[quote=ctr70]3. I do worry about the effect of gas prices on rents and values especially in the far flung regions of Riverside Co. Esp if they get up to $5-$6 a gallon. This fear favors buying close in SD condos.[/quote]
I wouldn’t worry about the price of gas. Your Temecula tenants will probably work locally, because taking gas into account, Temecula rents are actually comparable to north county inland. People who do commute to San Diego can easily afford to buy in Temecula, because it’s not like they’re commuting an hour to a $10/hour job.
[quote]What do investors think of condos in San Diego vs. SFR’s in Riverside Co.? Obviously San Diego is a much better rental market and more premium location than Riverside Co., but SFR’s are a more desirable asset b/c NO HOA risks. The cash flow numbers work for a lot of condos in SD County, and in good locations. The numbers do not work great for SFR’s in SD, even SFR’s in rougher neighs.
Personally I would only go SFR’s in Riverside. If I’m going to buy a condo I would go SD over Riverside in a heartbeat.[/quote]
In general, Temecula condos cash flow as well or better than anything in San Diego, and you’ll get a much newer condo in Temecula compared to one with similar cash flow in San Diego. HOAs in Riverside county also tend to be much more reasonable (there’s no excuse for a $300-$400 HOA with exactly the same coverage and amenities you can get for $200 HOA in Temecula). The only investments I’m considering at this point are Temecula and San Marcos condos and Temecula SFRs. The SFRs don’t cash flow as well as the condos, but it’s a good idea to have both. Don’t forget to add in the SFR maintenance items that are covered with condo HOAs – like decades of yard maintenance, exterior paint, fencing, a new roof or two, etc.

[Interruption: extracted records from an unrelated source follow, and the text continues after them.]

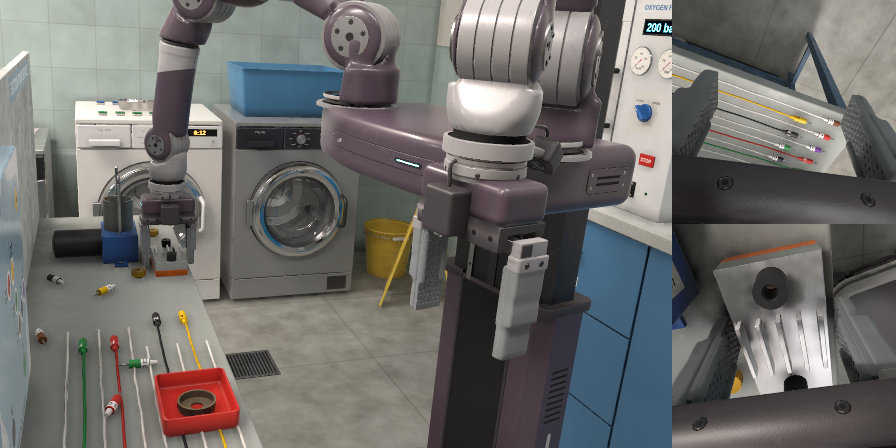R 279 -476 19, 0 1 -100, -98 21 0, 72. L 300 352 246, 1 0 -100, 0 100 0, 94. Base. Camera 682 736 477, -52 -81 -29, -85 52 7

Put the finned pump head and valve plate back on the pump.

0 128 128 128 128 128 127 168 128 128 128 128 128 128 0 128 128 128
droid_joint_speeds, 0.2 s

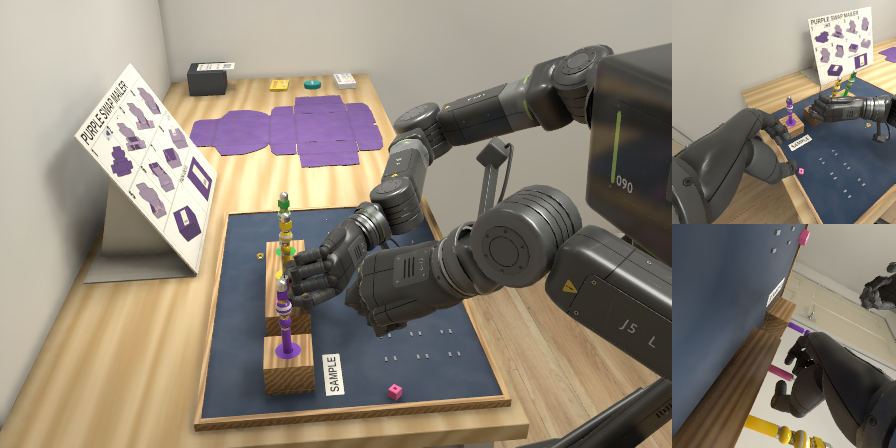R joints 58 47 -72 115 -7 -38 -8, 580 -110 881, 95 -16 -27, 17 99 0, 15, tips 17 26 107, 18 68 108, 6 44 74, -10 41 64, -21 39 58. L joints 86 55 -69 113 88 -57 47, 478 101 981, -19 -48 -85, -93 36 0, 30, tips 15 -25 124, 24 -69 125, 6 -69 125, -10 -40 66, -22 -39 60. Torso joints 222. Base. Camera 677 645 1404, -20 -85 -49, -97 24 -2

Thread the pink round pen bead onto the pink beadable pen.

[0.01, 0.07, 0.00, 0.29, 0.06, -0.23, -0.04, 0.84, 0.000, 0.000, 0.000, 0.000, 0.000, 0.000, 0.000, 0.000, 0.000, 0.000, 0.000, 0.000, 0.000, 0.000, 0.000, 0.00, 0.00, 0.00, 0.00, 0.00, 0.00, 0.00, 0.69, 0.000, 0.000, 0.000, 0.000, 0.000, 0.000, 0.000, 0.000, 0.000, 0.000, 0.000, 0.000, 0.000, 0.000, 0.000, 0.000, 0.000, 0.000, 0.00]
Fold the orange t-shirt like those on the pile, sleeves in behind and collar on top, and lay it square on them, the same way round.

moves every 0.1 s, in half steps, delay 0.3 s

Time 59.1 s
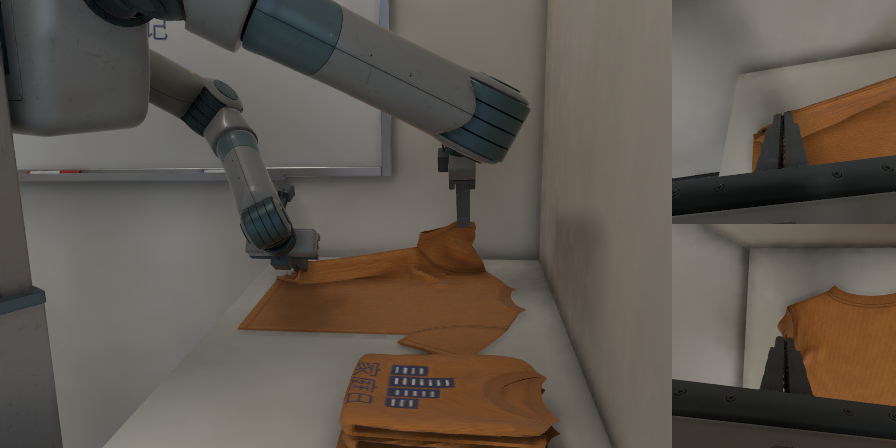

[quote]Any thoughts on Vegas and Phoenix? I know both are hurting bad. But like Riverside Co. you can buy way below construction costs and get new built SFR’s that cash flow. Yes I know there are crappy areas in both cities, but if you are careful you can pick the better areas. I hear they do rent up if you are very, very careful on neighborhood selection.[/quote]
You have to know the area extremely well or have an agent you trust. Just search Craigslist for rentals in those cities and you’ll see how saturated the market is. As attractive as the prices are, they should also scare you a little – if someone can’t qualify for a $300 mortgage, do you really want them as a tenant?
[quote]My personal goal is to get 6-10 houses paid off in 15 years as my personal pension plan. I have the down payments and can get 8 more conventional loans (I have 2 rentals already). I’m 40 yrs old right now. My plan is 20%-25% down on each and get them paid off in 15 years. Just need to choose where and what to buy!![/quote]
Similar to my own goals, except I’m not eager to get them paid off so quickly. You also may not be able to get 20% financing on investment properties, depending on the lender and your income/assets. I was told flat out “no way” to that by several banks, even though we easily qualify otherwise. I’m planning on 30%.